AMDは2016、Intelは2014……。最新CPUチップの刻印が意味するもの:この10年で起こったこと、次の10年で起こること(23)(2/3 ページ)
今回は、脆弱性問題で揺れるAMDやIntelの最新プロセッサのチップに刻まれた刻印を観察する。チップに刻まれた文字からも、両社の違いが透けて見えてくる。
「Core i9-7900X」と「Ryzen 5 2400G」のチップを観察
図2は、2017年に発売されたIntelの「Core i9-7900X」(左)と2018年にAMDから発売された「Ryzen 5 2400G」(右)のチップ上の年(西暦)情報とチップ開封後に配線層を剥離したチップの写真である。チップには開発された年が搭載される。開発年以外にもプロジェクトコード名や製品型名、時にはシリコンアートと呼ばれる絵柄が搭載されることもある。開封したチップは小さいため、顕微鏡を用いチップ型名や西暦の記載を確認する。
Intelは長年Coreファミリーの最上位を「i7」とし、4コアCPUを用いてきた。しかし2017年に台湾で開催された展示会「COMPUTEX」で、「i9」を発表。2017年に、最大18コア/36スレッドというチップ(Core i9-7980XE)も発売されている(18コア品は本連載で別途取り上げる)。図2に示したCore i9-7900Xは、10コア版であり。2017年に発表、発売されたチップだが、シリコン上には「2014」と刻まれている。同じ2017年にAMDは16コア版のRyzen Threaripper 1950Xを発売しているが、シリコンには2016年と記載されている。また2018年2月に発売されたAMDの新APUプロセッサであるRyzen 5 2400Gにも図2のように「2016」と刻まれている。
発売の3年も前に設計開発が完了していたi9-7900X。一方で1年前に開発されたRyzen Threaripper 1950X。市場にはほぼ同時期に投入されているが、仕込まれた時期には2年もの差がある。

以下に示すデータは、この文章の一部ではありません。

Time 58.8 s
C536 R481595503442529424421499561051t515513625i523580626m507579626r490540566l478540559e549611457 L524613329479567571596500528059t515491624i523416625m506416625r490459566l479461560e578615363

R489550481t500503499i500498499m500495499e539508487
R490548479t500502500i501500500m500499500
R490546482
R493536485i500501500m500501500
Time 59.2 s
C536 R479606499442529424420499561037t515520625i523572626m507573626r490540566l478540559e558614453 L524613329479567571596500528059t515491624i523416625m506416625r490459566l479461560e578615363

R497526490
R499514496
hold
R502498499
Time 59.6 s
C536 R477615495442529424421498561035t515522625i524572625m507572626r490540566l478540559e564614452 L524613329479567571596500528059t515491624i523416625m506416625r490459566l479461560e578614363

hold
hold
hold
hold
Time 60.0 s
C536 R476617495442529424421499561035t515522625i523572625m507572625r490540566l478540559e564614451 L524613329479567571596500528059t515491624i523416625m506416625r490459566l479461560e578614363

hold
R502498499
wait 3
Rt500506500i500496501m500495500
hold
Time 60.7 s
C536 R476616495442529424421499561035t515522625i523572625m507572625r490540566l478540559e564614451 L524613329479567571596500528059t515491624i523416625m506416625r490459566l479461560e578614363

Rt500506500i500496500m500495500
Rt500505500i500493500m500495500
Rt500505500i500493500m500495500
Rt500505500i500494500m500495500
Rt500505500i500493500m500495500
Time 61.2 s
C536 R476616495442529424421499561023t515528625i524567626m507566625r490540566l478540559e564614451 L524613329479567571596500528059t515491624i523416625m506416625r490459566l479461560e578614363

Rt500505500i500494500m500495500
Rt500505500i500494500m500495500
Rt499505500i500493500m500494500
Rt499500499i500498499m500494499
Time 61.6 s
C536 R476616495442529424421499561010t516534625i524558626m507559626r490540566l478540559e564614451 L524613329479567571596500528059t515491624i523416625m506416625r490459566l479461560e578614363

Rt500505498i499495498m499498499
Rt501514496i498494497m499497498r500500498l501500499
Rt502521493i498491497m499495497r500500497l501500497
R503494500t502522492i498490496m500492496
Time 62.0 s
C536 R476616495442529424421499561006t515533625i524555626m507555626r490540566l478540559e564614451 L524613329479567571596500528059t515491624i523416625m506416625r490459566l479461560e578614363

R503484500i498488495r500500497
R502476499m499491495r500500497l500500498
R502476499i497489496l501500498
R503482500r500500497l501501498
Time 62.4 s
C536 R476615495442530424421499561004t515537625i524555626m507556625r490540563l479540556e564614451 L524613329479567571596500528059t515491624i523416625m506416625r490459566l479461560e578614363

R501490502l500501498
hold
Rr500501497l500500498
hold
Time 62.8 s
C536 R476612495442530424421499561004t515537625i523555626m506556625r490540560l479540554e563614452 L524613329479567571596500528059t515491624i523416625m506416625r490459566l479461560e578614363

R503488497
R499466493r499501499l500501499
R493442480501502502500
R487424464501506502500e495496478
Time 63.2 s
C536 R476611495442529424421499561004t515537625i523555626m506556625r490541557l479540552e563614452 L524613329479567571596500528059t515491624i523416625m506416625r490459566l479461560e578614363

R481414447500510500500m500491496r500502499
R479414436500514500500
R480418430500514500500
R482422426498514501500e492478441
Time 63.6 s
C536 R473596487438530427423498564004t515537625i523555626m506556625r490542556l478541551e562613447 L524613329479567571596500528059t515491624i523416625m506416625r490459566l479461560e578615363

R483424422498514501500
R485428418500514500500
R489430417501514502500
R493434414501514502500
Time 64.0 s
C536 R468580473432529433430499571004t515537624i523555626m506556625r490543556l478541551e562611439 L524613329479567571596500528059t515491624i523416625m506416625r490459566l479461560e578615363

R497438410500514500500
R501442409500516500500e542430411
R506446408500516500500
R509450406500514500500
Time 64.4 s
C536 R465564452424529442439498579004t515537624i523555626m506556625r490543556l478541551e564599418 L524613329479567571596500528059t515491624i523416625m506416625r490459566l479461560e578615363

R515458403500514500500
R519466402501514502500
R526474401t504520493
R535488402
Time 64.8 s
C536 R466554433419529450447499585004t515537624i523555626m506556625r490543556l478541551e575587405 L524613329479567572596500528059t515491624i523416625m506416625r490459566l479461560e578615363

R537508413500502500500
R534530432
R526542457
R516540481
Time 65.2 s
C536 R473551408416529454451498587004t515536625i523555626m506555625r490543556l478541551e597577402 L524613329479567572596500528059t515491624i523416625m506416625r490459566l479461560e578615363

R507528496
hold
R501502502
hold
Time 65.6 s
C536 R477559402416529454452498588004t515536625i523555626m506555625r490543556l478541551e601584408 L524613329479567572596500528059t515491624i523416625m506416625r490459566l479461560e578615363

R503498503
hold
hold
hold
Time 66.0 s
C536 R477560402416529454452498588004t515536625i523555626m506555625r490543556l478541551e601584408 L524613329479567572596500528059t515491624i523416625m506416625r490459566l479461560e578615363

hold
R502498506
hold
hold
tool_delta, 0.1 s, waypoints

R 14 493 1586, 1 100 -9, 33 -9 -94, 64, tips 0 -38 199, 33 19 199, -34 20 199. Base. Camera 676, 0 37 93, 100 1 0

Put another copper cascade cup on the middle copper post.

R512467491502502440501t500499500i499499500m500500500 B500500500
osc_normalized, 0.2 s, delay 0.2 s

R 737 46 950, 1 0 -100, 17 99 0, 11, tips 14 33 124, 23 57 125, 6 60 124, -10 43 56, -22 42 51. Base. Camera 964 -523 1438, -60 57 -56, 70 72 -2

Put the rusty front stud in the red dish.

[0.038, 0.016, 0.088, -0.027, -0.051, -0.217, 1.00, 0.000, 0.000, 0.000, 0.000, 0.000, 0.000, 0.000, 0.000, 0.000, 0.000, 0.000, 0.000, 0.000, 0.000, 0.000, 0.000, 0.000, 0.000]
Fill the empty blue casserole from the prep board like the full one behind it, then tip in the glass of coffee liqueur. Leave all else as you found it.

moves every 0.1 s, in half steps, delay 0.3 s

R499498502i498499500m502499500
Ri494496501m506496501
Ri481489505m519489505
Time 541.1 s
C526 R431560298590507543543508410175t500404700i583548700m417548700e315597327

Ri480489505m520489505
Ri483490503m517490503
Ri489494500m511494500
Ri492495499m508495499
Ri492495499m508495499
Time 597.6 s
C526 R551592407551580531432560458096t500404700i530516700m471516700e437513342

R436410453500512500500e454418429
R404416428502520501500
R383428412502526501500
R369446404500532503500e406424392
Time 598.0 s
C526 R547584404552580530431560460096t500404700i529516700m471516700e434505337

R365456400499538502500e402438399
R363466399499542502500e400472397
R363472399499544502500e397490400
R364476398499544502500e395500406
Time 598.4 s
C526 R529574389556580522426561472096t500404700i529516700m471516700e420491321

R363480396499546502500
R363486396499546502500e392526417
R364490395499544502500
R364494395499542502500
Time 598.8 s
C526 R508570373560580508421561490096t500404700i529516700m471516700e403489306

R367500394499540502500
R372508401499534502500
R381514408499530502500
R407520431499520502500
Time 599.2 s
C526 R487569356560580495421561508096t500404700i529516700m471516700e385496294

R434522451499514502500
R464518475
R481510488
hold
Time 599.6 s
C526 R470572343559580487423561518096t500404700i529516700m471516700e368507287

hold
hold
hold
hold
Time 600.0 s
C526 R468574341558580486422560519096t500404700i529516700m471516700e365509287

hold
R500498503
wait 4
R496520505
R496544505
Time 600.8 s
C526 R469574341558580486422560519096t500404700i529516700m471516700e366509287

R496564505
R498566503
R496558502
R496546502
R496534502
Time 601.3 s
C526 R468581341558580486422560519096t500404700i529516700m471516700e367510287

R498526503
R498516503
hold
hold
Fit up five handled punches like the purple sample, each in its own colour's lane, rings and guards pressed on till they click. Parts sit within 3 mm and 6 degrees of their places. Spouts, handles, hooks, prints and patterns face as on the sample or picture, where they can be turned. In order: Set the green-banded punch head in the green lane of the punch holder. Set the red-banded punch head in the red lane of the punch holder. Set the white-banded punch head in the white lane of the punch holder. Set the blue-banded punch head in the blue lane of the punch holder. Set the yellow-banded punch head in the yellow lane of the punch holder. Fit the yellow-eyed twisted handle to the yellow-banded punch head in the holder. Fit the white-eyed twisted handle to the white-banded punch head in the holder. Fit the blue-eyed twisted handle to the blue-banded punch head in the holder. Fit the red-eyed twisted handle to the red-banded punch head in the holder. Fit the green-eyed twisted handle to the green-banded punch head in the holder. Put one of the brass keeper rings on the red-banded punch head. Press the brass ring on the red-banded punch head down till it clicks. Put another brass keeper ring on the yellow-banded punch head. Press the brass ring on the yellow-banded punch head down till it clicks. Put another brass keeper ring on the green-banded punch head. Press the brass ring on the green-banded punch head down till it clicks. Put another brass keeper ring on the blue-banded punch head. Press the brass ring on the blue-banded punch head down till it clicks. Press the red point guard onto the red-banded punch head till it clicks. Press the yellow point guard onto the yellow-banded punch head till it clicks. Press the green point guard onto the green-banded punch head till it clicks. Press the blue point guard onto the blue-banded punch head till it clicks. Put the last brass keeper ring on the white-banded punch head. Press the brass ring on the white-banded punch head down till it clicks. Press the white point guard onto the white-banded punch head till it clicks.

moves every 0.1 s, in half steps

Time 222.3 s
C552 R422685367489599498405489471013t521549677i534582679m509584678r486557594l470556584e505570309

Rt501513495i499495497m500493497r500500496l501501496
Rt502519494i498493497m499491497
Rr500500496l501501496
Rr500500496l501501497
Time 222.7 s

この差をどのように考えればよいのだろうか。
図3は、大々的には宣伝されていないIntelの組み込み用プロセッサ「Apollo Lake」(開発コード名/2016年発売)と「Gemini Lake」(同/2018年発売)のチップ表面の様子である。それぞれ発売の2年前に当たる西暦が記載されている。
2014年はIntelが最初の14nmプロセス採用プロセッサである「Core M」をリリースした年である。その後、多くの14nmプロセス製品をリリースし、2018年現在も14nmの第3世代プロセスである「14nm++」で新製品をリリースしている。TSMCやSamsung Electronicsは2017年に10nmプロセス品の製造に踏み切っているが、Intelは2018年に10nm製品をリリースする模様であり、TSMC、Samsungらの後を追う格好となっている。
2018年の今も淡々粛々と?
しかし、今なおIntelがリリースを続ける14nmプロセス品の多くは、2014年と記載されている。
このことから「Intelは2014年に多くの製品の設計開発の仕込みを終わらせていて、それを2017年、2018年の今も“淡々粛々”と順を追って発表し、発売しているにすぎない」と言えるのではないだろうか!
さらに言えば、既にIntel内では、10nm世代のかなり先まで新プロセッサの設計開発を終えているはずだ。そしてIntelは、歩留まりを最大化した上で、14nm世代品同様に、10nm世代品を「淡々粛々」とリリースし、組み込み系から最上のサーバー向けコンピューティングまでの面のような製品群を作り上げていくのではなかろうか。
一方、AMDは、自社工場を持たないファブレスカンパニーに転身し、自社ブランドのGPU、CPU、APUはGLOBALFOUNDRIESが、カスタム系チップ(例えばMicrosoftのXbox One XやソニーのPlayStation 4向け)はTSMCが製造している。AMDの多くのチップ上の西暦記載が2016となっているのは、2016年にGLOBALFOUNDRIESの14nmプロセスの生産が本格的に立ち上がったからなのだろう。